The federal government has instituted tight border controls on Canada, including road ports of entry. For now, you can enter Canada if you are a citizen or a permanent resident. Canadian snowbirds and vacationers can expect to be interviewed about health-related topics, and to be told to self-isolate for two weeks.

Americans may be allowed in if they have a student visa or a work permit, but not for casual travel or routine business.

Most international flights are cancelled. Winter vacation charters are wrapping up the season early.

Here’s a link to Kenora Online’s Covid-19 page, which is updated regularly.

Stay well. Be good.

 

 

March 7, 2020: Bulletins

First, this notice from the City of Kenora, issued March 4th:

On Monday, March 9th the winter road access on Coney Island will be closed for the season.
Residents with vehicles on the island should consider moving [them] before the chain across the road is locked preventing vehicles from returning to mainland.
Thank you for your cooperation.

This marks the beginning of the end for the ice roads. If this seems early, don’t be too surprised: the Lake of the Woods Control Board has been warning of thin and unreliable ice on the Winnipeg River all winter. That’s because high flow through the Norman Dam has meant strong currents on the river, and poor ice formation.

Likewise, those parts of Lake of the Woods that have significant water flow are also likely to have weak ice. That includes Safety Bay, one of the first areas to open up because of the water flowing out of the lake and into the river.

My ice-fishing friends report that ice is generally thinner than usual, and very thin in some places. It’s common in March for the ice to be about a meter thick, so that three-foot augers sometimes cannot penetrate without an extension. This year, I hear that the ice is somewhere between two and three feet thick, except where it isn’t. One friend was drilling a handful of holes and was shocked to find that in one spot, the drill popped through ice that was only a few inches thick. Probably there had been a little patch of open water there that had only frozen over during the most recent cold snap. Then fresh snow made it look just like the solid ice all around.

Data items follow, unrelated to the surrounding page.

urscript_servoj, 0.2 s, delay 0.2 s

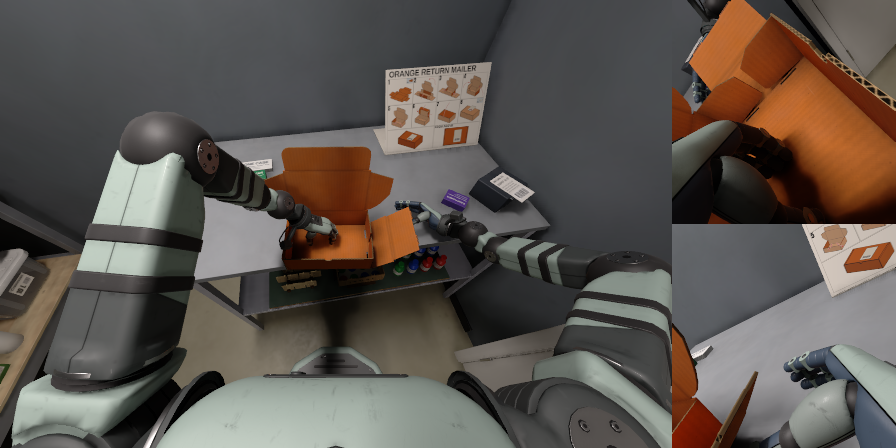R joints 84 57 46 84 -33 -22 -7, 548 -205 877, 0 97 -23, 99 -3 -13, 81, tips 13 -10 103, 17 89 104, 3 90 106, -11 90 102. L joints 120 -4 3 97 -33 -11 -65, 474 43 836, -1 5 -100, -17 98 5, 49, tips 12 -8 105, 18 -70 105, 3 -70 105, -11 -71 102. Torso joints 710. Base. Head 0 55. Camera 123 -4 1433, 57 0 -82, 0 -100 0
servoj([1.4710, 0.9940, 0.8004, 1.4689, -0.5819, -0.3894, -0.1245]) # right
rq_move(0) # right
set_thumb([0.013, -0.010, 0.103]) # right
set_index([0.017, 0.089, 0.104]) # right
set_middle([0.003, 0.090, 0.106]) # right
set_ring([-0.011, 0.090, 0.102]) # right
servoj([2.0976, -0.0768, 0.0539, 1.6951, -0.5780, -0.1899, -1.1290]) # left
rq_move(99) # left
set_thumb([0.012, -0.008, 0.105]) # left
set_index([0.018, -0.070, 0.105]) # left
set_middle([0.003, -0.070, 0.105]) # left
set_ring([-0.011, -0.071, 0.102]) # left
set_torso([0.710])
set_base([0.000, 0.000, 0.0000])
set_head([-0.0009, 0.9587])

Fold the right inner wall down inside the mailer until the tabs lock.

Other pilots and I are observing large areas of slushy ice, and snowmobilers have confirmed this.

Sean Cockrem is working on his graphs, so we’ll soon be able to visually compare this winter to other recent ones. We expect this will confirm our feeling that this winter was pretty mild.

Regular reports on Ice Patrol will commence soon, as we are probably approaching this year’s Inflection Date, the day when temperatures start to average above freezing. More precisely, the date when the Mean Daily Temperatures begin to consistently exceed 0°C. That’s when the thaw starts in earnest.

Lastly, if you’d like to meet me in person, I’ll be talking at this year’s Common Ground, where storytellers share their special stories about their connection to Lake of the Woods.

This year there are eight featured speakers. The event is on Saturday, April 4th, from 9 am to 2:30 pm, at the Seven Generations Conference Centre, 240 Veterans Drive.

I believe tickets are $30 in advance or $35 at the door. Advance tickets are available at Kenora Public Libraries and the Lake of the Woods Museum. There’s a morning break and a lunch break.

I’ll be speaking just after 9:00, right after the opening remarks. I’ll be showing pictures and talking about how Ice Patrol began and evolved, and what I’ve learned from all those years observing the ice-out. There will be a few minutes for questions.

 

June 5, 2019: Big Trout Lake

Just in case you were wondering when the last ice in Ontario melts, here’s a picture of it.

20190605_142611

Big Trout Lake is over 500 kilometres north of Kenora, and as you might guess from the name, it is both large and deep. There are lakes further north, but because they’re smaller and have more current, they thaw earlier.